There is no standardized litigant information on Eur-Lex that we could download using the export function. But litigants are mentioned in the text of each court ruling. This is a good use-case for web-scraping.

So we have to

  1. download the search results page
  2. save the URL for each judgment
  3. download each judgment via its URL
  4. extract the litigants from each judgment

Downloading the Search Results Page

The following code examples are available in the presentation notebook.


Go ahead and follow along.

How do we get hold of the web-page with the search results?

That’s the job of the requests module.

The search query is encoded in the URL (link) of the search results page.1

Copy and paste the URL into the script and assign it to a variable, e.g. query_url.2

#| echo: true
query_url = "https://eur-lex.europa.eu/search.html?SUBDOM_INIT=EU_CASE_LAW&DB_TYPE_OF_ACT=judgment&DTS_SUBDOM=EU_CASE_LAW&typeOfCourtStatus=COURT_JUSTICE&DTS_DOM=EU_LAW&typeOfActStatus=JUDGMENT&page=1&lang=en&CASE_LAW_SUMMARY=false&type=advanced&DB_TYPE_COURquT=COURT_JUSTICE"

Next, we pass the url to requests.get method, immediately assigning the output to a variable (r).

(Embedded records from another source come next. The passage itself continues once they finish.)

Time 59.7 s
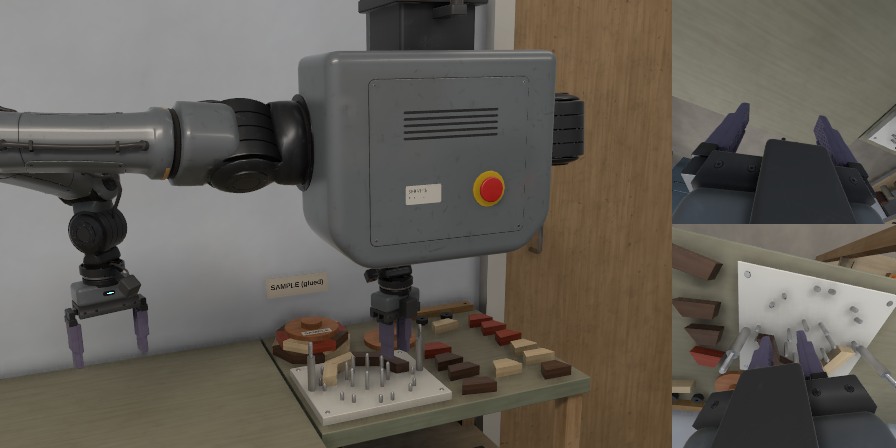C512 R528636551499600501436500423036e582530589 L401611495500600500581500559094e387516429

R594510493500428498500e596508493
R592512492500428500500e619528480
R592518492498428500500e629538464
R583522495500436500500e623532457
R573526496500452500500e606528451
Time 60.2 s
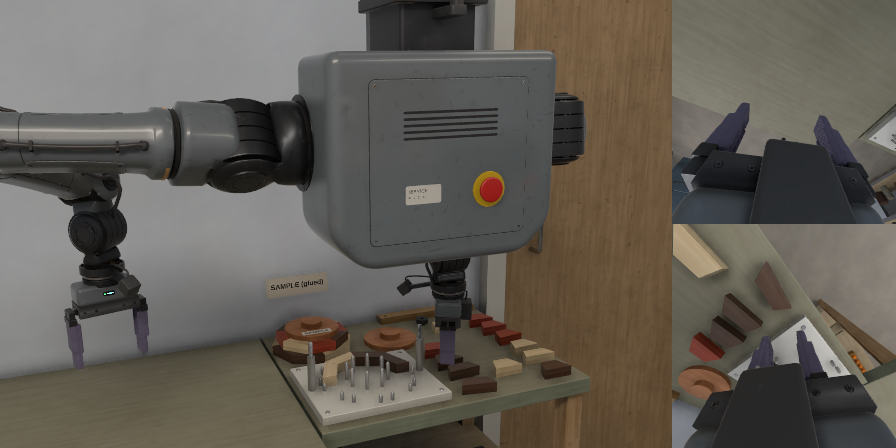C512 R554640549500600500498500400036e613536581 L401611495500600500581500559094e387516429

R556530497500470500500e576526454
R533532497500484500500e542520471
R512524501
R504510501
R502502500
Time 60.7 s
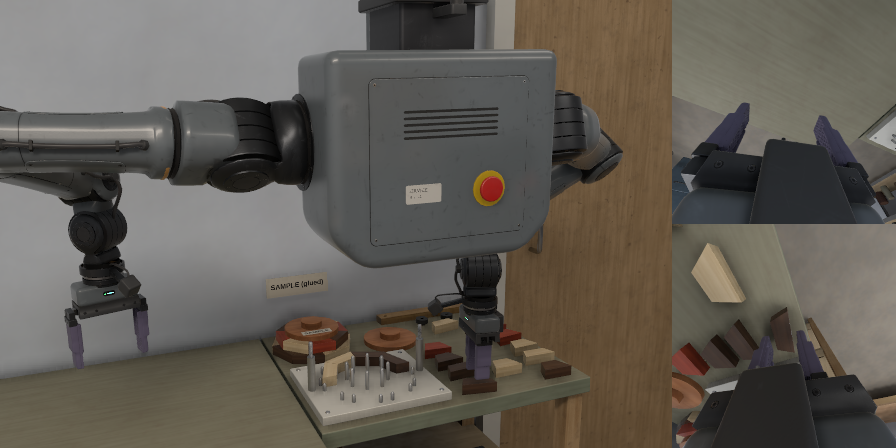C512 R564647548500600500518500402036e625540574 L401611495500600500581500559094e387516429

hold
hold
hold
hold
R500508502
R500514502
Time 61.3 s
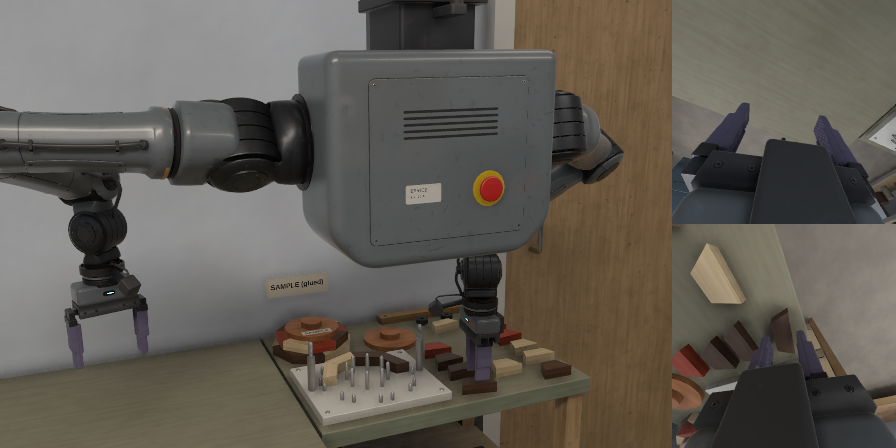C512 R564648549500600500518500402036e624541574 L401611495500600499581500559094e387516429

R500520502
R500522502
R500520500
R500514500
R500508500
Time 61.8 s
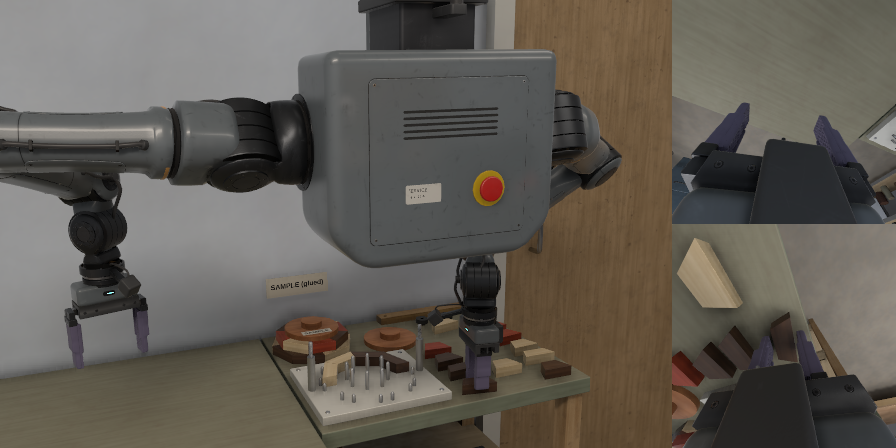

r = requests.get(query_url)


r now contains the html of the search results page and some other information. We can access the html part using the .text method. For the first 250 letters:

html = r.text
html[0:250]
'  \n \n \n \n \n \n \n \n \n \n \n \n \n \n        <!DOCTYPE html>\n        <html lang="en" class="no-js"\n        xml:lang="en"  >\n        <head>\n        <meta charset="utf-8">\n        \n        <meta http-equiv="X-UA-Compatible" content="IE=edge"/>\n        \n \n \n \n '

Here are the next 750 letters:

html[251:1000]
'                <meta name="viewport" content="width=device-width, initial-scale=1">\n            \n \n \n        <script type="text/javascript" src="./revamp/components/vendor/modernizr/modernizr.js?v=2.10.6"></script>\n        \n \r\n\r\n\r \r \r \r \r \r \r\n\r\n\r\n\r \r \r \r \r \r\n\n \n \n <title>Search results - EUR-Lex</title> \n \r\n\r\n\r\n\n <meta name="WT.cg_n" content="Search"/><meta name="WT.cg_s" content="Search results"/><meta name="WT.pi" content="Search result page"/><meta name="DCSext.w_oss_metadata_field" content="Document reference"/><meta name="DCSext.w_oss_metadata_collection_type" content="Single Collection"/><meta name="DCSext.w_oss_metadata_collection_option" content="EU case law"/><meta name="WT.z_usr_lan" content="en"/><meta name="WT.seg_1" content="'


  But this is just garbage!

Technically, it’s a tag soup.

Make It a Beautiful Soup

BeautifulSoup makes that tag soup readable.

We use it to

  • traverse the branches of the html code until we arrive at useful information
  • or search the entire html tree for the information we need
  • and eventually extract it

“What html tree,” you ask?

A Website Under the Hood

<html>
  <head>
    <title>A Web Page</title>
  </head>
  <body>
    <p id="author">Henning Deters</p>
    <p id="subject">A Web-Scraping Primer with Python</p>
    <a href="https://en.wikipedia.org/">A link to Wikipedia</a>
  </body>
</html>

The Eur-Lex website uses the same html syntax. It’s just a “bit” more complicated – and messy!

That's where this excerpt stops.